The loss is standard TD error on the joint Q-value:

\[ L = \mathbb{E}\!\left[\left(r + \gamma \max_{\mathbf{a}'} Q_{\text{tot}}^-(s', \mathbf{a}') - Q_{\text{tot}}(s, \mathbf{a})\right)^2\right] \]

Pseudocode

algorithm QMIX:
    initialize per-agent Q-networks {Q_i} and target networks {Q_i^-}
    initialize mixing network M and target M^-
    initialize replay buffer D

    for step = 1 to total_timesteps do
        for each agent i:
            select a_i using epsilon-greedy on Q_i(o_i, .)

        execute joint action, observe r, s', done
        store (s, {o_i}, {a_i}, r, done, s', {o_i'}) in D

        sample minibatch from D
        for each agent i:
            q_i = Q_i(o_i, a_i)       # chosen action Q-value
            q_i_target = max_a Q_i^-(o_i', a)  # greedy target

        q_tot = M({q_i}, global_state)
        q_tot_target = M^-({q_i_target}, global_state')
        L = MSE(q_tot, r + gamma * (1 - done) * q_tot_target)

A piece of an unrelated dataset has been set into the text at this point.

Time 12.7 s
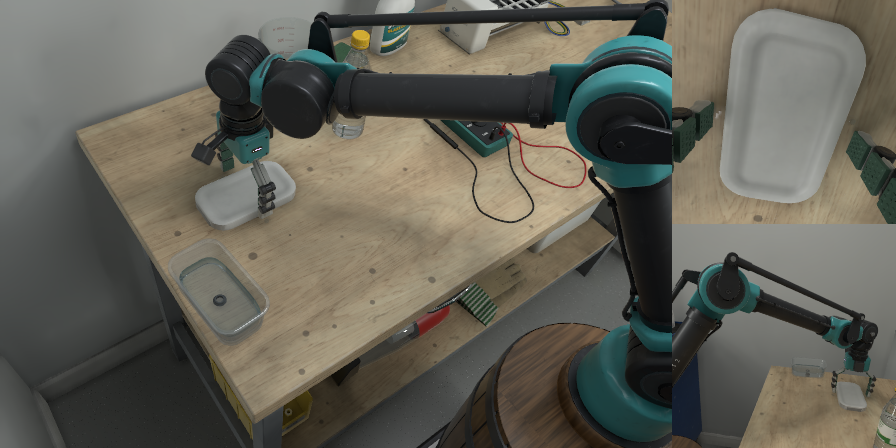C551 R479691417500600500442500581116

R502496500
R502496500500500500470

        update all Q_i and M parameters
        periodically hard-copy to target networks

Quick Start

from rlox import Trainer

trainer = Trainer("qmix", env="CartPole-v1", seed=42, config={
    "n_agents": 3,
    "hidden_dim": 64,
    "mixing_embed_dim": 32,
})
metrics = trainer.train(total_timesteps=50_000)
print(f"Mean reward: {metrics['mean_reward']:.1f}")

Hyperparameters

Parameter Default Description
n_agents 3 Number of cooperative agents
hidden_dim 64 Hidden dimension for per-agent Q-networks
mixing_embed_dim 32 Hidden dimension of the mixing network
learning_rate 5e-4 Adam learning rate
buffer_size 50_000 Replay buffer capacity
batch_size 32 Minibatch size
gamma 0.99 Discount factor
target_update_freq 200 Steps between hard target network updates
epsilon_start 1.0 Initial exploration epsilon
epsilon_end 0.05 Final exploration epsilon
epsilon_decay_steps 5000 Linear epsilon decay duration
seed 42 Random seed

When to Use

  • Use QMIX when: you have a cooperative multi-agent task with discrete actions and shared rewards, and agents can only observe local information at execution time.
  • Prefer QMIX over MAPPO when: you want value decomposition with replay buffer efficiency, or the task has a clear cooperative structure where monotonicity holds.
  • Do not use QMIX when: the task requires non-monotonic value decomposition (some cooperative games violate this), or agents need continuous action spaces (prefer MAPPO).

References

  • Rashid, T., Samvelyan, M., Schroeder de Witt, C., Farquhar, G., Foerster, J., & Whiteson, S. (2018). QMIX: Monotonic Value Function Factorisation for Deep Multi-Agent Reinforcement Learning. ICML 2018. arXiv:1803.11485.